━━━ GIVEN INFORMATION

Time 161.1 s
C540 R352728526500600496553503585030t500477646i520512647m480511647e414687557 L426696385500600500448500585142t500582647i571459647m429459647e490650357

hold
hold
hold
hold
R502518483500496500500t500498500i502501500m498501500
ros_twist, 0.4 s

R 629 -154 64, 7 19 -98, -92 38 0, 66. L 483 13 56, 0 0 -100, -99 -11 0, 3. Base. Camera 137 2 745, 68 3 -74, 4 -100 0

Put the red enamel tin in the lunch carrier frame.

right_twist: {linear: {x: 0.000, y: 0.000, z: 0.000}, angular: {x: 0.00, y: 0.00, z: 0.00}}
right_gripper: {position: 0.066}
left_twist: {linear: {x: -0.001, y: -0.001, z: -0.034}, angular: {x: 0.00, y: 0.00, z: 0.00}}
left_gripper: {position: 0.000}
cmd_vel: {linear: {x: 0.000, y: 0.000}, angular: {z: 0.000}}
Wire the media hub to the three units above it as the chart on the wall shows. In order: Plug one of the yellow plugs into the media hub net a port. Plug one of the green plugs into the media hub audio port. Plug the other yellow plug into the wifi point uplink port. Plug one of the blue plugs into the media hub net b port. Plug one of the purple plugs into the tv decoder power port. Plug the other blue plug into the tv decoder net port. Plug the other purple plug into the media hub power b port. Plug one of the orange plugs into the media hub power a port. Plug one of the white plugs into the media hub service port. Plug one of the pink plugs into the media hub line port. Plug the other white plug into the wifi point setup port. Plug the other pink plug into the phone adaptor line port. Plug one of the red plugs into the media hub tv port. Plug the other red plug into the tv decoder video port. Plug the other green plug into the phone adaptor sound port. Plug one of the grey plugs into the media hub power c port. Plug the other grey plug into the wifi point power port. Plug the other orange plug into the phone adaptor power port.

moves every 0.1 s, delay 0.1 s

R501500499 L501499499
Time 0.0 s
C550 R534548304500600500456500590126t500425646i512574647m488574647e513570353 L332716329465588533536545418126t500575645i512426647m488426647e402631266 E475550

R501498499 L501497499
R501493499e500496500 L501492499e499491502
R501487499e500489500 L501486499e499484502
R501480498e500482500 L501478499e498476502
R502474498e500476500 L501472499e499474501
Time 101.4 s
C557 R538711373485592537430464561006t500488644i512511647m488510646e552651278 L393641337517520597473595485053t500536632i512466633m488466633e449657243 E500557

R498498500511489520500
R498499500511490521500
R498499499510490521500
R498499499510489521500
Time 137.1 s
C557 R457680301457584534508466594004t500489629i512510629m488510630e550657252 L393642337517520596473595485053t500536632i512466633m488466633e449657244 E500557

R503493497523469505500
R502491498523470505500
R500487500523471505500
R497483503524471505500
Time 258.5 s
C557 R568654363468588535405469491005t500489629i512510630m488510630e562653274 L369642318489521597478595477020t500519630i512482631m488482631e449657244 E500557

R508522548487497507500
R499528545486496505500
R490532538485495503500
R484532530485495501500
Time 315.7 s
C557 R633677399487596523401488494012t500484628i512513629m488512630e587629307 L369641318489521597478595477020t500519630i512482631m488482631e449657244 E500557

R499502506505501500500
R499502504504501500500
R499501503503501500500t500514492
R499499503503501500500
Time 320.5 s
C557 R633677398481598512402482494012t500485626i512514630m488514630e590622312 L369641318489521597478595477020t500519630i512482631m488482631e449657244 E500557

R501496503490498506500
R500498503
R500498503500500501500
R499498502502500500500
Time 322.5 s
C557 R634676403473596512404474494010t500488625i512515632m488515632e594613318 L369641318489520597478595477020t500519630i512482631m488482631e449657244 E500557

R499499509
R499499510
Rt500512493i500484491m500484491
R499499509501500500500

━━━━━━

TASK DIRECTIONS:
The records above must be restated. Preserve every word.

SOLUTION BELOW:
Time 161.1 s
C540 R352728526500600496553503585030t500477646i520512647m480511647e414687557 L426696385500600500448500585142t500582647i571459647m429459647e490650357

hold
hold
hold
hold
R502518483500496500500t500498500i502501500m498501500
ros_twist, 0.4 s

R 629 -154 64, 7 19 -98, -92 38 0, 66. L 483 13 56, 0 0 -100, -99 -11 0, 3. Base. Camera 137 2 745, 68 3 -74, 4 -100 0

Put the red enamel tin in the lunch carrier frame.

right_twist: {linear: {x: 0.000, y: 0.000, z: 0.000}, angular: {x: 0.00, y: 0.00, z: 0.00}}
right_gripper: {position: 0.066}
left_twist: {linear: {x: -0.001, y: -0.001, z: -0.034}, angular: {x: 0.00, y: 0.00, z: 0.00}}
left_gripper: {position: 0.000}
cmd_vel: {linear: {x: 0.000, y: 0.000}, angular: {z: 0.000}}
Wire the media hub to the three units above it as the chart on the wall shows. In order: Plug one of the yellow plugs into the media hub net a port. Plug one of the green plugs into the media hub audio port. Plug the other yellow plug into the wifi point uplink port. Plug one of the blue plugs into the media hub net b port. Plug one of the purple plugs into the tv decoder power port. Plug the other blue plug into the tv decoder net port. Plug the other purple plug into the media hub power b port. Plug one of the orange plugs into the media hub power a port. Plug one of the white plugs into the media hub service port. Plug one of the pink plugs into the media hub line port. Plug the other white plug into the wifi point setup port. Plug the other pink plug into the phone adaptor line port. Plug one of the red plugs into the media hub tv port. Plug the other red plug into the tv decoder video port. Plug the other green plug into the phone adaptor sound port. Plug one of the grey plugs into the media hub power c port. Plug the other grey plug into the wifi point power port. Plug the other orange plug into the phone adaptor power port.

moves every 0.1 s, delay 0.1 s

R501500499 L501499499
Time 0.0 s
C550 R534548304500600500456500590126t500425646i512574647m488574647e513570353 L332716329465588533536545418126t500575645i512426647m488426647e402631266 E475550

R501498499 L501497499
R501493499e500496500 L501492499e499491502
R501487499e500489500 L501486499e499484502
R501480498e500482500 L501478499e498476502
R502474498e500476500 L501472499e499474501
Time 101.4 s
C557 R538711373485592537430464561006t500488644i512511647m488510646e552651278 L393641337517520597473595485053t500536632i512466633m488466633e449657243 E500557

R498498500511489520500
R498499500511490521500
R498499499510490521500
R498499499510489521500
Time 137.1 s
C557 R457680301457584534508466594004t500489629i512510629m488510630e550657252 L393642337517520596473595485053t500536632i512466633m488466633e449657244 E500557

R503493497523469505500
R502491498523470505500
R500487500523471505500
R497483503524471505500
Time 258.5 s
C557 R568654363468588535405469491005t500489629i512510630m488510630e562653274 L369642318489521597478595477020t500519630i512482631m488482631e449657244 E500557

R508522548487497507500
R499528545486496505500
R490532538485495503500
R484532530485495501500
Time 315.7 s
C557 R633677399487596523401488494012t500484628i512513629m488512630e587629307 L369641318489521597478595477020t500519630i512482631m488482631e449657244 E500557

R499502506505501500500
R499502504504501500500
R499501503503501500500t500514492
R499499503503501500500
Time 320.5 s
C557 R633677398481598512402482494012t500485626i512514630m488514630e590622312 L369641318489521597478595477020t500519630i512482631m488482631e449657244 E500557

R501496503490498506500
R500498503
R500498503500500501500
R499498502502500500500
Time 322.5 s
C557 R634676403473596512404474494010t500488625i512515632m488515632e594613318 L369641318489520597478595477020t500519630i512482631m488482631e449657244 E500557

R499499509
R499499510
Rt500512493i500484491m500484491
R499499509501500500500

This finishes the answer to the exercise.